Lile Aux Crayons 3
©L'île aux crayons

Personnalités authentiques du Livradois-Forez La poésie dans le crayon, mine de rien

Dans son atelier de l’Île aux crayons à Olliegues, Patrick Tourre se met en scène lors de visites pour mieux expliquer son savoir-faire. Autour du crayon.

L'importance du détail 

Comme avant d’entrer en scène, Patrick Tourre fume une dernière cigarette sur les bords de la D906 à Olliergues. En effet, devant son atelier l’Île aux crayons dans lequel le géant hirsute se prépare à tenir en haleine la vingtaine de spectateurs-visiteurs, l’artisan a le (bon) mot facile. Il arbore un sourire chaleureux derrière un masque chirurgical (Covid-19 oblige).

Une fois de plus, comme chaque année et plusieurs fois par jour, l’Ollierguois s’apprête à faire le show.

Pendant une heure, dans un mélange savant de bonhomie, d’humour et de pédagogie, Patrick Tourre présente en effet son activité. Dans laquelle il s’est lancé depuis plus de vingt ans. L’homme s’est installé à Olliergues au début des années 2000. Il y conçoit et façonne des crayons singuliers aux formes brutes. Ils ont la forme des branches d’arbre qu’il utilise.

« Mon travail consiste ainsi à fabriquer des crayons majoritairement dans du saule ou de l’osier », résume-t-il en préambule de sa longue démonstration. Dans la fraîcheur d’un atelier à son image : posters de Nougaro, des Rita Mitsouko aux murs, tapis anciens jonchés de copeaux de bois sur lesquels des bancs d’écoliers ont été alignés, sans oublier les effluves de bois des granges d’antan.

« Je suis un mec assez bordélique », concède un Patrick Tourre tout à fait conscient de l’importance du visuel. « Je ne voulais pas d’un intérieur à la “Mode et travaux”. Ici, chaque détail a son importance et je veux que les gens puissent ainsi se fixer sur un des objets. Certains sont volontairement camouflés. Il faut faire un effort pour être émerveillé. » Installé derrière son tour face au public, l’artisan poursuit ses explications.

« Je vais chercher mes bois dans la nature alentour, explique-t-il. Je découpe des petits morceaux de 22 centimètres. Avec une mèche à bois je perce d’un côté et de l’autre pour y introduire deux mines, une dans chaque orifice. »

Vient ensuite la pratique. Penché sur son tour, l’artisan au nom prédestiné, effectue devant l’assistance le geste reproduit à l’infini ou presque. Chaque année, Patrick Tourre produit ainsi jusqu’à 6.000 crayons par an et à la main.

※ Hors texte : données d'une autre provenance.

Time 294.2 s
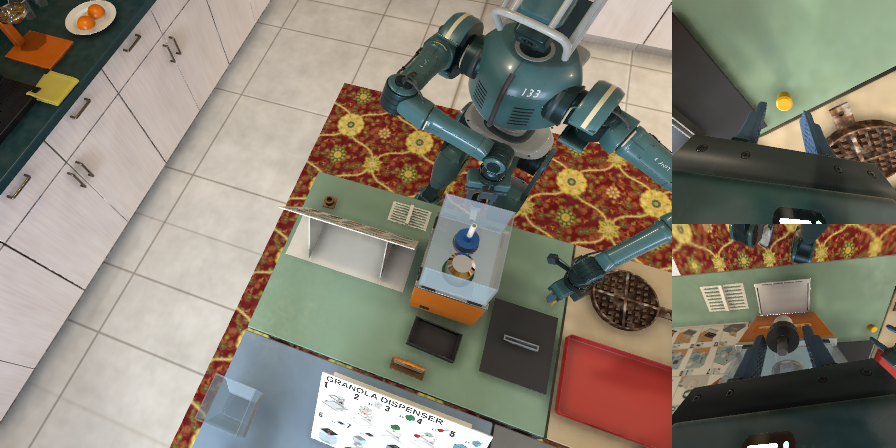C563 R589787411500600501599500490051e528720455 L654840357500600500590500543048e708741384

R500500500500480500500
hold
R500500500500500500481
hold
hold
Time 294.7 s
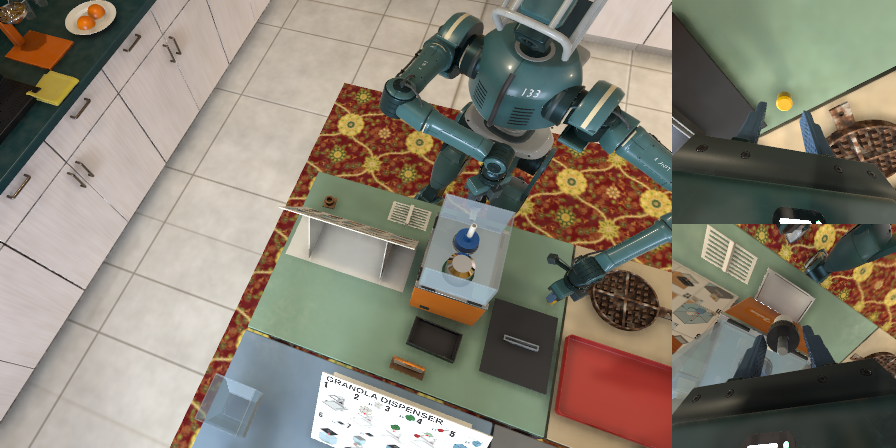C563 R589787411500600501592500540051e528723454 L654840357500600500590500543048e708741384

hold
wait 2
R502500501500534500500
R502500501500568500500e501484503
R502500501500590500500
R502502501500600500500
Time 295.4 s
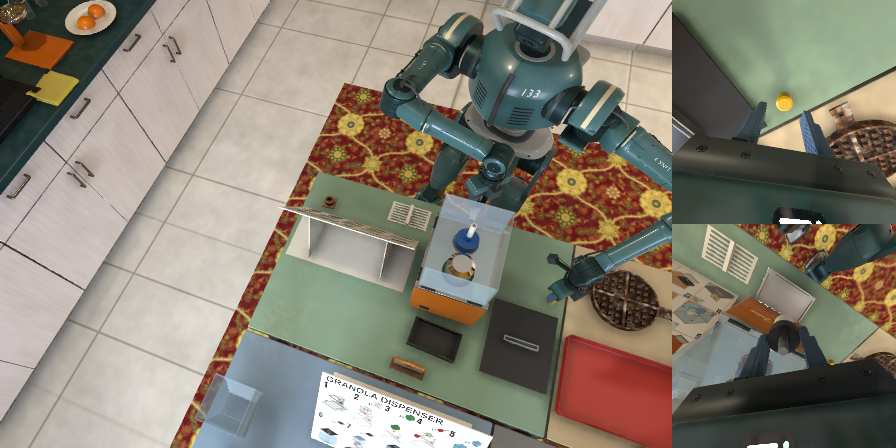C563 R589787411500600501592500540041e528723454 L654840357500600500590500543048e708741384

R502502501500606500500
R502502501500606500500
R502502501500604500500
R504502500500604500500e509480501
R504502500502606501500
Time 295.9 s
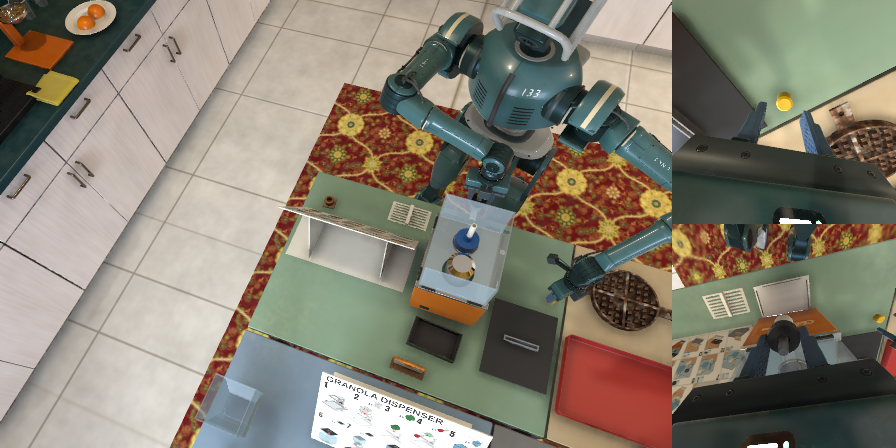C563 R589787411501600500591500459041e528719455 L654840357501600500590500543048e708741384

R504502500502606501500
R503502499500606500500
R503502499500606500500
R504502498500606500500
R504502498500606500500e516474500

Devant un public conquis qu’il n’hésite pas à questionner ou provoquer en douceur dans un tutoiement de rigueur, l’homme digresse sur l’essence des arbres, leur couleur.

« Cet arbre est noir mais lorsqu’il est encore vert, il est rouge », ou encore l’aspirine. Sans oublier de tourner autour du pot… de crayons.

Preuve à l’appui, on apprend donc que la mine ne se casse pas quand le crayon tombe.

« Elle se casse quand on le taille », assure-t-il. Comment aussi tailler correctement l’objet : « Il faut tourner le taille-crayon et non le crayon. »

Le crayon : un objet poétique 

En à peine une heure, et mine de rien, Patrick Tourre réussit à faire de cet objet utilitaire et tombé un peu en désuétude, un sujet étonnant et poétique.

Comme un prolongement de la main et de la pensée, les crayons sauvages, jamais rectilignes de Patrick Tourre sont à l’image de son concepteur.

Humaniste et libre, l’ancien baroudeur (né en Tunisie, revenu en France puis parti en Afrique, ayant aussi travaillé sur des plateformes pétrolières), fait fi des conventions et se méfie notamment du rapport marchand. À travers la visite de son atelier, hors du commun, il donne aux visiteurs la possibilité de comprendre son travail. Tente d’insuffler l’envie et donc le plaisir d’acheter à la fin de la visite ses crayons aux noms. Eux aussi farfelus comme le « Tutti color » ou le « Zigotto ».

Pari réussi encore cette fois-ci. Chacun repart avec un crayon de Patrick Tourre. Comme un petit bout de cet artisan singulier.

Pratique : Cet été, les visites et démonstrations de l’atelier de l’Île aux crayons à Olliergues se déroulent jusqu’au vendredi 21 août : les lundis, mardis, mercredis et jeudis à 15, 16, 17 et 18 heures (ouvert samedi 15 août). La boutique reste ouverte les vendredis de 14 à 19 heures.